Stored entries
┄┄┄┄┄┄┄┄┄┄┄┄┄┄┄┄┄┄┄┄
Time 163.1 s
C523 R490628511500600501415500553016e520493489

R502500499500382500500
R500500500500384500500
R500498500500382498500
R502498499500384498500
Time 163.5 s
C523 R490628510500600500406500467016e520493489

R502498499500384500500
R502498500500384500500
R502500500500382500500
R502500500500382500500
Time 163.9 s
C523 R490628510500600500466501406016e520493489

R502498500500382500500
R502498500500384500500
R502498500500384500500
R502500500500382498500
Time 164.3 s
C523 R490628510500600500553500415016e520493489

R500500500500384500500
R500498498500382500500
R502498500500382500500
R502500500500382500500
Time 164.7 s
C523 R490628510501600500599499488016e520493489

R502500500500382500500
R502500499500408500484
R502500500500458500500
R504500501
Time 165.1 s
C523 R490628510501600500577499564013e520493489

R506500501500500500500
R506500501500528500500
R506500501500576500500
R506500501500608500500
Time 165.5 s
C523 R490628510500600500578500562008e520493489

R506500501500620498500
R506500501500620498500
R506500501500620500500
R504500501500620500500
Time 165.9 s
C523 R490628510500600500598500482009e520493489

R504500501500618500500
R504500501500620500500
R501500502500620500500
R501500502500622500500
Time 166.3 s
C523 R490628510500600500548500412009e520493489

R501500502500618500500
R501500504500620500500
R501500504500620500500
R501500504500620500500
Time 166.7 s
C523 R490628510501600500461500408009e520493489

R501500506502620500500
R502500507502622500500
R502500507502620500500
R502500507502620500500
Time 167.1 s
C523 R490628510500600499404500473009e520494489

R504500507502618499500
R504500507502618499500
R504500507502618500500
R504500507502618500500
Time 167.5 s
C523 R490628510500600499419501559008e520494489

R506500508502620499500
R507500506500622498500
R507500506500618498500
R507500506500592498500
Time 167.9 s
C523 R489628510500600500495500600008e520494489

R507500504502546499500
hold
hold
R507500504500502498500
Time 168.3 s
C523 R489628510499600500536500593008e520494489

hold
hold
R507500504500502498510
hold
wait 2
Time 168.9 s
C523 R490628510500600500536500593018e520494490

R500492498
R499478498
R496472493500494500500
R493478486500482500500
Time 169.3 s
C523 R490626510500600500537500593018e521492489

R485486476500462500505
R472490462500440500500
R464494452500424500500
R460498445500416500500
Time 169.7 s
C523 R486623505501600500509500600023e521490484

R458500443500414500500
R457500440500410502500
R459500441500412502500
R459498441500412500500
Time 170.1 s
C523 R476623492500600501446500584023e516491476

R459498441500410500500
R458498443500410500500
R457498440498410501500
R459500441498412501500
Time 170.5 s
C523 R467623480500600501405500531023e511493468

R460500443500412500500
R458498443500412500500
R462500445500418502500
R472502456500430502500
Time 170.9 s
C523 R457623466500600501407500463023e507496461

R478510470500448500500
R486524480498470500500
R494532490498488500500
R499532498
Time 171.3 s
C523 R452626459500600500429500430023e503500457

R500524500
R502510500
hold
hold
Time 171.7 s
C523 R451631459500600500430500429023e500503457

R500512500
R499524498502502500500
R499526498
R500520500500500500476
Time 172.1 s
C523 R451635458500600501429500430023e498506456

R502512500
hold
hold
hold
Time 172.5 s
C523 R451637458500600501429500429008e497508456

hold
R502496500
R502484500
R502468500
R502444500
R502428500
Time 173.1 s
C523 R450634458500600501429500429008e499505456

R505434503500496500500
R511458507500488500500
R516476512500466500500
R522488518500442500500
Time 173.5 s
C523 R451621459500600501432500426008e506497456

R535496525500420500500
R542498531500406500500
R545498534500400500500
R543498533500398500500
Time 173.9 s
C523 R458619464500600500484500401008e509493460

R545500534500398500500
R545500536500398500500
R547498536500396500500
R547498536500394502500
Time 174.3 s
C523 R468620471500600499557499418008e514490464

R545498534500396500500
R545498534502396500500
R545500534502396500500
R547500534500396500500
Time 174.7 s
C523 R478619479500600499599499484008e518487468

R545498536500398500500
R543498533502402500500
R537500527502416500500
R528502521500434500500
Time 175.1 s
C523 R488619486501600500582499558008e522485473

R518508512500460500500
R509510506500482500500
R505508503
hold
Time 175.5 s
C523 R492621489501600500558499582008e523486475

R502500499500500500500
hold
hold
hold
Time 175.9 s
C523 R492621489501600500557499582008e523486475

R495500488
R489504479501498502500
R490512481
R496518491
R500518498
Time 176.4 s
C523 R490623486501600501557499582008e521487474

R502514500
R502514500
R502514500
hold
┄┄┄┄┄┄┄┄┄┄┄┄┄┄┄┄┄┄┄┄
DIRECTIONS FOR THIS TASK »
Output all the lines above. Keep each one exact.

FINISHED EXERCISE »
Time 163.1 s
C523 R490628511500600501415500553016e520493489

R502500499500382500500
R500500500500384500500
R500498500500382498500
R502498499500384498500
Time 163.5 s
C523 R490628510500600500406500467016e520493489

R502498499500384500500
R502498500500384500500
R502500500500382500500
R502500500500382500500
Time 163.9 s
C523 R490628510500600500466501406016e520493489

R502498500500382500500
R502498500500384500500
R502498500500384500500
R502500500500382498500
Time 164.3 s
C523 R490628510500600500553500415016e520493489

R500500500500384500500
R500498498500382500500
R502498500500382500500
R502500500500382500500
Time 164.7 s
C523 R490628510501600500599499488016e520493489

R502500500500382500500
R502500499500408500484
R502500500500458500500
R504500501
Time 165.1 s
C523 R490628510501600500577499564013e520493489

R506500501500500500500
R506500501500528500500
R506500501500576500500
R506500501500608500500
Time 165.5 s
C523 R490628510500600500578500562008e520493489

R506500501500620498500
R506500501500620498500
R506500501500620500500
R504500501500620500500
Time 165.9 s
C523 R490628510500600500598500482009e520493489

R504500501500618500500
R504500501500620500500
R501500502500620500500
R501500502500622500500
Time 166.3 s
C523 R490628510500600500548500412009e520493489

R501500502500618500500
R501500504500620500500
R501500504500620500500
R501500504500620500500
Time 166.7 s
C523 R490628510501600500461500408009e520493489

R501500506502620500500
R502500507502622500500
R502500507502620500500
R502500507502620500500
Time 167.1 s
C523 R490628510500600499404500473009e520494489

R504500507502618499500
R504500507502618499500
R504500507502618500500
R504500507502618500500
Time 167.5 s
C523 R490628510500600499419501559008e520494489

R506500508502620499500
R507500506500622498500
R507500506500618498500
R507500506500592498500
Time 167.9 s
C523 R489628510500600500495500600008e520494489

R507500504502546499500
hold
hold
R507500504500502498500
Time 168.3 s
C523 R489628510499600500536500593008e520494489

hold
hold
R507500504500502498510
hold
wait 2
Time 168.9 s
C523 R490628510500600500536500593018e520494490

R500492498
R499478498
R496472493500494500500
R493478486500482500500
Time 169.3 s
C523 R490626510500600500537500593018e521492489

R485486476500462500505
R472490462500440500500
R464494452500424500500
R460498445500416500500
Time 169.7 s
C523 R486623505501600500509500600023e521490484

R458500443500414500500
R457500440500410502500
R459500441500412502500
R459498441500412500500
Time 170.1 s
C523 R476623492500600501446500584023e516491476

R459498441500410500500
R458498443500410500500
R457498440498410501500
R459500441498412501500
Time 170.5 s
C523 R467623480500600501405500531023e511493468

R460500443500412500500
R458498443500412500500
R462500445500418502500
R472502456500430502500
Time 170.9 s
C523 R457623466500600501407500463023e507496461

R478510470500448500500
R486524480498470500500
R494532490498488500500
R499532498
Time 171.3 s
C523 R452626459500600500429500430023e503500457

R500524500
R502510500
hold
hold
Time 171.7 s
C523 R451631459500600500430500429023e500503457

R500512500
R499524498502502500500
R499526498
R500520500500500500476
Time 172.1 s
C523 R451635458500600501429500430023e498506456

R502512500
hold
hold
hold
Time 172.5 s
C523 R451637458500600501429500429008e497508456

hold
R502496500
R502484500
R502468500
R502444500
R502428500
Time 173.1 s
C523 R450634458500600501429500429008e499505456

R505434503500496500500
R511458507500488500500
R516476512500466500500
R522488518500442500500
Time 173.5 s
C523 R451621459500600501432500426008e506497456

R535496525500420500500
R542498531500406500500
R545498534500400500500
R543498533500398500500
Time 173.9 s
C523 R458619464500600500484500401008e509493460

R545500534500398500500
R545500536500398500500
R547498536500396500500
R547498536500394502500
Time 174.3 s
C523 R468620471500600499557499418008e514490464

R545498534500396500500
R545498534502396500500
R545500534502396500500
R547500534500396500500
Time 174.7 s
C523 R478619479500600499599499484008e518487468

R545498536500398500500
R543498533502402500500
R537500527502416500500
R528502521500434500500
Time 175.1 s
C523 R488619486501600500582499558008e522485473

R518508512500460500500
R509510506500482500500
R505508503
hold
Time 175.5 s
C523 R492621489501600500558499582008e523486475

R502500499500500500500
hold
hold
hold
Time 175.9 s
C523 R492621489501600500557499582008e523486475

R495500488
R489504479501498502500
R490512481
R496518491
R500518498
Time 176.4 s
C523 R490623486501600501557499582008e521487474

R502514500
R502514500
R502514500
hold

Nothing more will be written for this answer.